Across the sector, recent news flow underscores a split market: high-grade drill success grabs attention, but development-stage stories are getting paid for de-risking. In Nevada, Hycroft reported a standout Vortex intercept including nearly 2,900 g/t silver and 33.7 g/t gold over 0.9 m within a broader high-grade interval. In British Columbia, Cambria’s underground infill at Premier returned 483 g/t gold over 1 m, reinforcing grade continuity. These results are exciting but still need to translate into mineable tonnage and cash flow. On the other side of the spectrum, Delta Resources secured a fourth year of non-dilutive OJEP funding for its Delta-1 project, a small but telling signal of provincial support for steady programs. IDEX’s porphyry target generation in Idaho and Yukon Metals’ option next to a Sumitomo-related discovery show how early-stage assets are jockeying for relevance through targets and land positions. Against that backdrop, Newcore’s PFS puts Enchi in the select group of juniors with a defined path to production, which can command a premium if financing and permits advance.

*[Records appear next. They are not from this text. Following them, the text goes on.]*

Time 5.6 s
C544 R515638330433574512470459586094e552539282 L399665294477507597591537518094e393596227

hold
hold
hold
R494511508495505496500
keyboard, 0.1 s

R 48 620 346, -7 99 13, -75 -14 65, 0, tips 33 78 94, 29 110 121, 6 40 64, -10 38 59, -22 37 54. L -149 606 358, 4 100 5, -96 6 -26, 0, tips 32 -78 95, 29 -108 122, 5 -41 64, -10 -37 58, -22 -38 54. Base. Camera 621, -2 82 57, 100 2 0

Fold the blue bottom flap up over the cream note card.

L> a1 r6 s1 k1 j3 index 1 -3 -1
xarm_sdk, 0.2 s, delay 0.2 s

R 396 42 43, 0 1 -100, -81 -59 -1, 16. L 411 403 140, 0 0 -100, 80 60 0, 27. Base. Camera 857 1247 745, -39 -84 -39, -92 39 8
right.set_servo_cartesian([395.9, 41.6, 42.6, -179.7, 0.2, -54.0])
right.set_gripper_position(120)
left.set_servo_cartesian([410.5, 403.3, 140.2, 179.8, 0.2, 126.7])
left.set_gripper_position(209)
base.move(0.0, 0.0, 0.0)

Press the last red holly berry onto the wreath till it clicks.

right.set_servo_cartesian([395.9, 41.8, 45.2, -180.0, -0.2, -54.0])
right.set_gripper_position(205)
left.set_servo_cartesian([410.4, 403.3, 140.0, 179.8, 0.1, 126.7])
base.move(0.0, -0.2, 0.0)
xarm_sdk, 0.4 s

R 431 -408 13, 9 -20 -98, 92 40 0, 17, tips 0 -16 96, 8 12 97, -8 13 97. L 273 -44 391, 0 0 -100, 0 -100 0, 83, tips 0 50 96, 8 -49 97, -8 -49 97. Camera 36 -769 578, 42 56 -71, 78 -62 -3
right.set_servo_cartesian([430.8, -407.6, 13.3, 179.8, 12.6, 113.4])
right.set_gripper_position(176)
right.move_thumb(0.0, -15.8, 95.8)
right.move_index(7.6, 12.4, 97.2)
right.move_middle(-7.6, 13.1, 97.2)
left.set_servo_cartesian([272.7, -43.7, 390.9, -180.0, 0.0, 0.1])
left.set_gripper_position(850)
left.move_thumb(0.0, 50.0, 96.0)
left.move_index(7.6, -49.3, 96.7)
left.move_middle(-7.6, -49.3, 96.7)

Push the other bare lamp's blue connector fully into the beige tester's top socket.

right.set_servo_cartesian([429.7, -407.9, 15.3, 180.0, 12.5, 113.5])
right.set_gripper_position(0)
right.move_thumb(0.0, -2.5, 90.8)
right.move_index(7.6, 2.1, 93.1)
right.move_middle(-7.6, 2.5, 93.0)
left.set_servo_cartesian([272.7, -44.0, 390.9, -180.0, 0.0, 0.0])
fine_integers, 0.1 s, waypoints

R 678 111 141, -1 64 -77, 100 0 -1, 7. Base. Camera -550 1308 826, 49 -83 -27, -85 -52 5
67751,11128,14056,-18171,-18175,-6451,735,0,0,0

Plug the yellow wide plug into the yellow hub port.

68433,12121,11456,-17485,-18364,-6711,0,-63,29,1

Near-term, the mining lease application and acceptance of the PFS will be the gating items. The full NI 43-101 with detailed capex, sustaining capital, and the AISC bridge will allow investors to stress-test unit costs for diesel, power, and reagents. Metallurgy across oxide, transition, and fresh domains needs to hold the 90%+ recovery in variability testing. Geotechnical parameters behind the 4.3:1 strip and pit slope angles should be explicit. On the exploration side, watch for updates from the 80,000-meter program, especially whether the deeper high-grade zones at Boin and Sewum can be extended along strike and modeled into an updated resource late this year or early next. On financing, clarity around debt capacity, any royalty or stream conversations, and equity needs will shape dilution. A risk not to ignore is downside gold price sensitivity; the project’s LOM AISC near $2,300 per ounce means a reversion in gold would compress margins quickly.
For institutional portfolios seeking leverage to gold with advancing engineering risk, Enchi offers a clean, conventional flow sheet, credible recoveries, and tangible near-term permits. The valuation will trade on NPV multiples and perceived financing certainty; any line of sight to project debt and a mining lease can narrow the discount. For retail investors, the main tension is between the quality of the PFS and the magnitude of the funding ask. Staging entries around permitting milestones and financing clarity reduces tail risk. Relative to peers, a useful lens is enterprise value per attributable ounce on a recovered basis, adjusted for AISC and capex intensity; Enchi’s moderate strip and 5.5 Mtpa scale compare well, but the LOM cost base places it mid-pack on the curve. The exploration upside at depth is the free option. The discipline will be to keep the build simple, lock in key inputs early, and let the drill bit add ounces rather than re-engineer the plant mid-flight.
Bottom line: Newcore’s PFS checks the right boxes for a West African CIL build and makes the project investable if today’s gold price regime holds. The upside case is meaningful if deeper high-grade additions can shift the grade profile. The risk case is straightforward too: cost inflation or a softer gold tape would challenge a LOM AISC near $2,300 per ounce. Financing and the mining lease now move to the front of the queue.